Relapse. For many, it’s part of the long, winding journey to sobriety. In fact, DrugAbuse.gov states that 40 to 60 percent of addicts and alcoholics will relapse after receiving treatment.
Some of these people are able to get back on the track to sobriety, while others never do. Then there are those who get sober and manage to avoid relapse altogether.
I fall into the latter of those categories, having gotten sober at age 20 and remaining sober the three years since. However, I know this means nothing in the long run. I am just as susceptible to relapse as everyone else walking this journey.
In my three years of sobriety, I have had some close calls when it came to the choice to remain sober. Here’s what happened in those instances and how I ultimately chose not to pick up a drink.
Remaining sober when my heart was broken:
Heartbreak is hard enough to handle when you cannot drink the hurt away. Being sober and not being able to numb your feelings brings a whole other element of difficulty to it. When I was a little over a year and a half sober, I met a guy who was also sober. I fell head over heels for him very quickly, and everything was going well for a few weeks. Then he began acting strangely, not answering my texts or calls. Eventually, his behavior led to a relapse and he wanted nothing to do with me or my sober lifestyle. I was devastated and didn’t know how to even begin to make sense of the way I was feeling. I wanted so badly to say “screw it,” pick up a drink and drink myself into oblivion for a few hours. But when it came down to it, I knew drinking wouldn’t make the situation any more bearable. I may have been able to forget for a few hours, but I would have woken up hurting just as much as I had the day before. So I rode out the pain without drinking, and eventually it subsided. It always does.
Remaining sober when in the college atmosphere:
Since I got sober at age 20, that means I spend my junior and senior year sober while basically everyone around me went to bars and parties and drank. I chose to continue spending time with my friends who drank in moderation, meaning I had to learn how to be OK with being around alcohol while not consuming it. Sometimes this was easy, and other times it was insanely difficult. On those days where I found it difficult or tempting, I simply removed myself from the situation. There’s nothing wrong with saying, “I can’t be here right now,” and going home to spend time alone. Often I found that when I removed myself from the problematic situation, the desire to drink was lifted.
Remaining sober on vacation:
I’ll admit, there have been days when I was laying by the pool or ocean in ninety degrees weather, reading a book and thinking the only thing that would make the situation even better would be a cold drink. I vividly remember feeling this way in Florida when I was at a hotel with a poolside bar. It would have been so easy to drink, but instead, I ordered a virgin drink (which was just as good, if not better, than the real thing). So many people treat vacations as a way to let loose, going out and drinking every night, or even all day. When it comes to remaining sober on vacation, I continually remind myself that I will wake up with no hangover, ready to embrace whatever the next day has to offer. I will remember every moment of the trip, wherever I may be. I will have clear, intact memories, which is more than I could say if I picked up a drink.

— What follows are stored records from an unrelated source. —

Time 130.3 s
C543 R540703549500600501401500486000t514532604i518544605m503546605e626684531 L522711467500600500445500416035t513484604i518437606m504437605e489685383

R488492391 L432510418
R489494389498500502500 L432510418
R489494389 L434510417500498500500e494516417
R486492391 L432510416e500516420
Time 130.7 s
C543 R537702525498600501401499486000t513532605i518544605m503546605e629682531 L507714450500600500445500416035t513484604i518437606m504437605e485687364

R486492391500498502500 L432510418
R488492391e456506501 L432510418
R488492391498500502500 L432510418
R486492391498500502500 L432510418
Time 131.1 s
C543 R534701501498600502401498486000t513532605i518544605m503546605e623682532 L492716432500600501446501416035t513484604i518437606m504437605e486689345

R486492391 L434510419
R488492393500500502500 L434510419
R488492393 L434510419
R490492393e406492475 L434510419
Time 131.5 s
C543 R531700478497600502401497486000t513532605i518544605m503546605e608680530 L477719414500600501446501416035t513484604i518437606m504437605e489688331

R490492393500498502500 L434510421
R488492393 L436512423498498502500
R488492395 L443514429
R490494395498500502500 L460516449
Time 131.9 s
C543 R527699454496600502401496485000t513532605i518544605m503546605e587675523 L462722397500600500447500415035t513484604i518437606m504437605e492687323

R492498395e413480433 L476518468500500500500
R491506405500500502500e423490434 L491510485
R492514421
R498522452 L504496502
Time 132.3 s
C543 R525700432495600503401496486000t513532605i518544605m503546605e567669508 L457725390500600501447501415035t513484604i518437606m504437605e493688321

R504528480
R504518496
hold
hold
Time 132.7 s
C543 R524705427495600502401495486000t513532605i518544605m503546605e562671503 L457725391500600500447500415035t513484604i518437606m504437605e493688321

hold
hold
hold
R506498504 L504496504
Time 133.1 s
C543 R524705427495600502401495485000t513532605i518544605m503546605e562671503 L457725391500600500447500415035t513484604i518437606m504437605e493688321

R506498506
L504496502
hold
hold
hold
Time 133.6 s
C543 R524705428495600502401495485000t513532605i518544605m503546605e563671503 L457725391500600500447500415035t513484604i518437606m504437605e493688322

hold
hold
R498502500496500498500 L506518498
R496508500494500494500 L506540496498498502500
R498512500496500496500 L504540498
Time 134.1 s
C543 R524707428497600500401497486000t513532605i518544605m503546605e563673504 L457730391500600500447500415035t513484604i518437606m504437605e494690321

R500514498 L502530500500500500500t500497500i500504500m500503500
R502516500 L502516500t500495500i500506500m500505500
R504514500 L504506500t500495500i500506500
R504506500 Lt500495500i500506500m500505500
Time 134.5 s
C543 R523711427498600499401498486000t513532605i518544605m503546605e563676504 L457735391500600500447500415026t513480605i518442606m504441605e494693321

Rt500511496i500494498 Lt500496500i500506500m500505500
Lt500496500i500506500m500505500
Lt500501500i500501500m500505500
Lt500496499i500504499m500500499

Remaining sober while dating:
There’s no way around it — first dates while sober are awkward. Getting coffee just isn’t the same as getting drinks. Without alcohol, it’s harder to loosen up and ignore the nerves involved in dating. However, going on first dates sober sets the tone for the rest of the relationship because you know you are being your true self. This helps the other person gain an understanding of who you are and what to expect from you in the future, should you continue seeing one another. On my first date with my partner of one and half years, I was honest right away. I told him I no longer drink because I had too many issues in the past. Rather than pass judgment, he respected my decision and continues to do so.
Remaining sober during celebrations:
This is when I most often have pity parties for myself. At weddings, parties, etc., I often wonder “Why me?” I find myself falling into negative thinking, wishing I could drink in moderation like most people around me. I so often want to let a little loose, but for me, I know that would be disastrous. It would lead to drinking too much and feeling miserable. So in these moments, I remind myself that a few hours of “fun” isn’t worth the ultimate cost. In circumstances like this, I am usually the only one who cares if I am drinking or not, which I have to remind myself of. People enjoy my presence more when I am sober than when I am drinking, and that is vital to keep in mind in order to stay sober.
Everyone is different, and so are their methods for maintaining sobriety. However, this is what I have found works for me in these situations, and I hope it can aid someone else in their journey.